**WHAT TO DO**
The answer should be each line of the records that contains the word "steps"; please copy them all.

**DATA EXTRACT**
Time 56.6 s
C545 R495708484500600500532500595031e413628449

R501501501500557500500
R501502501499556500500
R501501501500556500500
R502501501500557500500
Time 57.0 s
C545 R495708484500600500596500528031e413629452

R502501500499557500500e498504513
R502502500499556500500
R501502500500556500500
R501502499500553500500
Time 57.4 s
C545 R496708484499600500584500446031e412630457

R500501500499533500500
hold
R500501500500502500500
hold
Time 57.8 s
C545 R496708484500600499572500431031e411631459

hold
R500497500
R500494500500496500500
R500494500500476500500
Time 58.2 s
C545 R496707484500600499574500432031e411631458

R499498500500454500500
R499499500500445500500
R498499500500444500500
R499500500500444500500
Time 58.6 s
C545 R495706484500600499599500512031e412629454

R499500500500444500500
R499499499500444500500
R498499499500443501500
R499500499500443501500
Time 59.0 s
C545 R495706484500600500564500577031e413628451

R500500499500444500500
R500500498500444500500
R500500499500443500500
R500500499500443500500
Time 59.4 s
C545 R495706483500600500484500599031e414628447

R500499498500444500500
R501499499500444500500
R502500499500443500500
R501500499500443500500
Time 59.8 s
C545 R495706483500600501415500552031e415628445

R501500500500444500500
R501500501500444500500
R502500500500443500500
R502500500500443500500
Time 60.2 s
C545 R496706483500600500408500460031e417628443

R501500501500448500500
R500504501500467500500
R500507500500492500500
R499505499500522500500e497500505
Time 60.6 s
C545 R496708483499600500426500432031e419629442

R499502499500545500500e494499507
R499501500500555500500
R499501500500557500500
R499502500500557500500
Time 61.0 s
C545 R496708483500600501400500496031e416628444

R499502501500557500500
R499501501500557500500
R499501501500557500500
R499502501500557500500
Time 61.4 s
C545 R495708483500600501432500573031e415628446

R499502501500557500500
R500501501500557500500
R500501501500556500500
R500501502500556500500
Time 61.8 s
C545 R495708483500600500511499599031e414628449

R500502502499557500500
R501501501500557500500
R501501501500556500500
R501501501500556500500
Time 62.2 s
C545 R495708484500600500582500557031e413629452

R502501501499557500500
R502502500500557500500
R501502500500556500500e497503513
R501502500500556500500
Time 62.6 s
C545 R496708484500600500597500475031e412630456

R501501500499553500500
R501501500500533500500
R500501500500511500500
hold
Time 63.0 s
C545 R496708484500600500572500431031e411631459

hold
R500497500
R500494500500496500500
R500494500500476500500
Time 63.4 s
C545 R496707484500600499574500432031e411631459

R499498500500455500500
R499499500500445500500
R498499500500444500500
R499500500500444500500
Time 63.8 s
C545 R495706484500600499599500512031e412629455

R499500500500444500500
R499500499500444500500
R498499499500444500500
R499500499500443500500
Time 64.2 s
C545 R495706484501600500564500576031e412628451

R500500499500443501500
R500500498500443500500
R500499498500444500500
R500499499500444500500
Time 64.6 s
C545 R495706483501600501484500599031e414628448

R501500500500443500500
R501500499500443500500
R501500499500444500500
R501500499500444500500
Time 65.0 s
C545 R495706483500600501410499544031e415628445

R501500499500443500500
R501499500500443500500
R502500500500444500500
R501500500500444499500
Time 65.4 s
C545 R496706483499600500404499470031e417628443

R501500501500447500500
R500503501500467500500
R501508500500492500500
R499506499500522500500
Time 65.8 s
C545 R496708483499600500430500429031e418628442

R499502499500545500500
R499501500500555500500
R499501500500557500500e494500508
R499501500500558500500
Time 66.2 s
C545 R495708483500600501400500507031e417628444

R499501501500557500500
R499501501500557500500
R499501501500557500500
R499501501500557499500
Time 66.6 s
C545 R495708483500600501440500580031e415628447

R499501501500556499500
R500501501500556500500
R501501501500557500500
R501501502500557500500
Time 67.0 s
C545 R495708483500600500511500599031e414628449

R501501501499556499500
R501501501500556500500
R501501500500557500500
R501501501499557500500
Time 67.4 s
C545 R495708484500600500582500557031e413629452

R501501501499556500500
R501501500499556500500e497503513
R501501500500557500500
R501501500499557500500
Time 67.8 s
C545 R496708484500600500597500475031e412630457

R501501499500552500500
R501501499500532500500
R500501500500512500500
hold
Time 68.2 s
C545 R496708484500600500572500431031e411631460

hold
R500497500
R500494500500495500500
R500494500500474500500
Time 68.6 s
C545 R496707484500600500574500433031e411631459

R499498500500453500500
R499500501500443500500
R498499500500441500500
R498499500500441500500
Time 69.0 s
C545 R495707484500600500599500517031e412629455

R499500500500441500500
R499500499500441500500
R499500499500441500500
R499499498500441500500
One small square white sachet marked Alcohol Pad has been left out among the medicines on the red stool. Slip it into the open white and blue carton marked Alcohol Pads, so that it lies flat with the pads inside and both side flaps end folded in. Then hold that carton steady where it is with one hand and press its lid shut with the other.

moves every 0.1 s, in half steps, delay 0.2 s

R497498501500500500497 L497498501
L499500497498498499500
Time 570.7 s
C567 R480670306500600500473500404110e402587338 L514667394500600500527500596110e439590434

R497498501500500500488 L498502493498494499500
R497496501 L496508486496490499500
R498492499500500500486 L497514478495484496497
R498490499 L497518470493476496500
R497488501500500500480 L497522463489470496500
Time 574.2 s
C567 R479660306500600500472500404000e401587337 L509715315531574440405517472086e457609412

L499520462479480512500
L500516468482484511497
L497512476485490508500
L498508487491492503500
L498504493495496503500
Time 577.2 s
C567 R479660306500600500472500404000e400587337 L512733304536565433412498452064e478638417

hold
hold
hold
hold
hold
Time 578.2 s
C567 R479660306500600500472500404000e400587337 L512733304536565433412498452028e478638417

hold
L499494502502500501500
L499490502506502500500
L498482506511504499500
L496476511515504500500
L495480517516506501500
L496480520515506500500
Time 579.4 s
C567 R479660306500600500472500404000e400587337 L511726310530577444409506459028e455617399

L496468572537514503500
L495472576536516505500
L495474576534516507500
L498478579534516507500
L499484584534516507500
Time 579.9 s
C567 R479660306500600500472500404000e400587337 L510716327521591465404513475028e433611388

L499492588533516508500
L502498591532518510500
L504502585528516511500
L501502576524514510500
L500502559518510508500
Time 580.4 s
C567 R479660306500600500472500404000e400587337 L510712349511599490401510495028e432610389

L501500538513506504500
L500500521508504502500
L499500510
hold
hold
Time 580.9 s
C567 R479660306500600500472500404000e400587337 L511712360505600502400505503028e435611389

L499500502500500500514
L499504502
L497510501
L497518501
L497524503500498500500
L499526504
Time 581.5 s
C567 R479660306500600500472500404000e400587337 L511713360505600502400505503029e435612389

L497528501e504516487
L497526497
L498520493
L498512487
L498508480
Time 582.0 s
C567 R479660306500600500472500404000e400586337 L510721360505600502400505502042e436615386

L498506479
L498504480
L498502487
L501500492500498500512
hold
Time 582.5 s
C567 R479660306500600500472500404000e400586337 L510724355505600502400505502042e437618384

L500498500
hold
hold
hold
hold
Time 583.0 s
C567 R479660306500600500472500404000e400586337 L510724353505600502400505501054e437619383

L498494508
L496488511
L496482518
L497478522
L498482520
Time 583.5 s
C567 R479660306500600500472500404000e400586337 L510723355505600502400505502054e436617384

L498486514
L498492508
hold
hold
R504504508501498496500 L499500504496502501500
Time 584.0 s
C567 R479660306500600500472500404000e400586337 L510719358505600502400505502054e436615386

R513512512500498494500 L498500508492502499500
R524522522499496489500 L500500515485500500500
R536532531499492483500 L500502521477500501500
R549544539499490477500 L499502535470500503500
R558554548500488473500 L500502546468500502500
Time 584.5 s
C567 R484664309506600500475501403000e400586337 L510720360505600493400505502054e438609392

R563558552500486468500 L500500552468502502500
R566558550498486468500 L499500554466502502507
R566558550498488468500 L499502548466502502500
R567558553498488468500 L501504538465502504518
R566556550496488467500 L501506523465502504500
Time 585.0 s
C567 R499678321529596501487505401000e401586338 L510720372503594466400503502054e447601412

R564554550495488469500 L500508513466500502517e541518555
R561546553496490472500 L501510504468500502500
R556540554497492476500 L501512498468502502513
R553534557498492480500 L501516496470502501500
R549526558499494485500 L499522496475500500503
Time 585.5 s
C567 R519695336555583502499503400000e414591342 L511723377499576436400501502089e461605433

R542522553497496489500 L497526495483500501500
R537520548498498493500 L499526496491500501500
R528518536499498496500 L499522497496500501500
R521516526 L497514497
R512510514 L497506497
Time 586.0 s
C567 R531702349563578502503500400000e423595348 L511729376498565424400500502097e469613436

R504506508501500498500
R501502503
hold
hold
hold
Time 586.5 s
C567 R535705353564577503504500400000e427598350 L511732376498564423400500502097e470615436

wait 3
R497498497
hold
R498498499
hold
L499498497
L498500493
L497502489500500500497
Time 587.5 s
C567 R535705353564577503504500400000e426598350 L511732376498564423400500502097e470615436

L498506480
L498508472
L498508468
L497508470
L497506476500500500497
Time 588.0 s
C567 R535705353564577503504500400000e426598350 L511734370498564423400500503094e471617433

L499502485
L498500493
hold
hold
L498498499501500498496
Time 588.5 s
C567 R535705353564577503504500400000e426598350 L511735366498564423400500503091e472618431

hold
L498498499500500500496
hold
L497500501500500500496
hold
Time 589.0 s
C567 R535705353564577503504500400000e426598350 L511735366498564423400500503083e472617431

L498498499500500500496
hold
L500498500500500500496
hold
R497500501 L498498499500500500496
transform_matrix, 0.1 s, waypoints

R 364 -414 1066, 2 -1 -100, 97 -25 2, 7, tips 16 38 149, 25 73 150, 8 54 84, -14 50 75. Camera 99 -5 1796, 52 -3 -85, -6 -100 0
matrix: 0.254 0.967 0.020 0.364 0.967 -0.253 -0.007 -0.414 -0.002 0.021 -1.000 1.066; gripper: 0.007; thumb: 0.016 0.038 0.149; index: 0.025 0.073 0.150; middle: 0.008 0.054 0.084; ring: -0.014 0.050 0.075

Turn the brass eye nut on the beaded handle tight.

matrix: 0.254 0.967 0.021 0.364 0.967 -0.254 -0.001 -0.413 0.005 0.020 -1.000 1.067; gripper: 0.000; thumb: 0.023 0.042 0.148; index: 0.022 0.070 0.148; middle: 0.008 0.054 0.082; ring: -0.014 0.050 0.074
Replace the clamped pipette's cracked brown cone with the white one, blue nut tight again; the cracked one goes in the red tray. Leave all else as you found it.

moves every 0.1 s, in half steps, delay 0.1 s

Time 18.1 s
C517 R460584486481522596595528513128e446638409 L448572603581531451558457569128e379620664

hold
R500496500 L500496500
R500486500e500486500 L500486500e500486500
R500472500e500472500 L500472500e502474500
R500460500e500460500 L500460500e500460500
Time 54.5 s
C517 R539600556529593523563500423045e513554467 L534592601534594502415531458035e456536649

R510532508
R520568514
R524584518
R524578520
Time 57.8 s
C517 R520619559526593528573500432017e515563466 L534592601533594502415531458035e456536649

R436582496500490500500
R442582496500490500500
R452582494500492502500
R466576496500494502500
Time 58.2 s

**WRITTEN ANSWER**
moves every 0.1 s, in half steps, delay 0.2 s
moves every 0.1 s, in half steps, delay 0.1 s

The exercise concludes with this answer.